Sunday, January 4, 2009

Close-Reading Assignment

The Close-Reading Assignment is worth ten percent of the course grade, will be one thousand words in length, and is due in lecture February 18th.

This long period of six weeks for the assignment allows for successive drafts to be worded and edited in seminar; both with peers and with the tutorial leader.

"Close Reading" in our context means reading the text carefully, paying attention first and carefully (i.e. closely) to the words and phrases: their diction, etymology, associations, order, meter, rhyme, metaphors, and the like. Close reading a text is to concentrate start on the particular before making remark on the general; letting, as far as possible, the text speak to you before you speak to the text.

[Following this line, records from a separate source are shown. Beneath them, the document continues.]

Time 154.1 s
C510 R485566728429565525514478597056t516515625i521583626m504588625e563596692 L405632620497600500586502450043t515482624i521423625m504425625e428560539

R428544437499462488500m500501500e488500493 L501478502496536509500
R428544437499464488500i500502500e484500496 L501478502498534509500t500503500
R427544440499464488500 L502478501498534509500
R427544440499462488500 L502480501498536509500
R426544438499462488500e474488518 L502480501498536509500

When you have made been through the text and made notes and comments about this level of specific detail, you then write these discoveries up into essay form, where you then consider any conclusions that appear to you about the author and his or her intentions and significance; historical, intellectual or æsthetic.

EXAMPLE:
Consider the famous line, l.15, from Tennyson's "The Lady of Shalott,"
"Four gray walls, and four gray towers"
What does the first "four" give us? With "walls" we have a image of imprisonment. The four right angles implied invokes rationalism: closed rather than open, and thus associated with controlling masculinity (cf. Gaskell's Cranford.) This masculine element of the enclosure is strengthened by the phallic "four....towers": alluding perhaps to four levels of men (incl. lover) The "four" additionally suggests enclosure for the four points of the compass. It is also a sharply non-religious number: odd additional from the sacred number three. It is also the number of iambs in the line. The second word, "gray," denotes colourlessness, which is a direct contrast with the vivid colour-words in the stanzas immediately surrounding (e.g. "blue," "yellow," "red.") Gray also has a moral connotation of being neither openly good (white) nor openly bad (black.) "Gray" is the colour of ambiguity, which sets up the quality of the Lady's ambiguous action in leaving the tower.

That certainly is the beginning of a close reading of this one line (e.g. further work on the structure of the line's parallel clauses has intriguing relevancy.) It is just to illustrate the level of detail that a close reading has. And of course your own close reading will likely differ from this: a student once pointed out that l.485 of bk.2 of Aurora Leigh--'life develops from within'--adds a maternal dimension to the passage: a reading which, you won't be surprised to hear, had hitherto evaded me.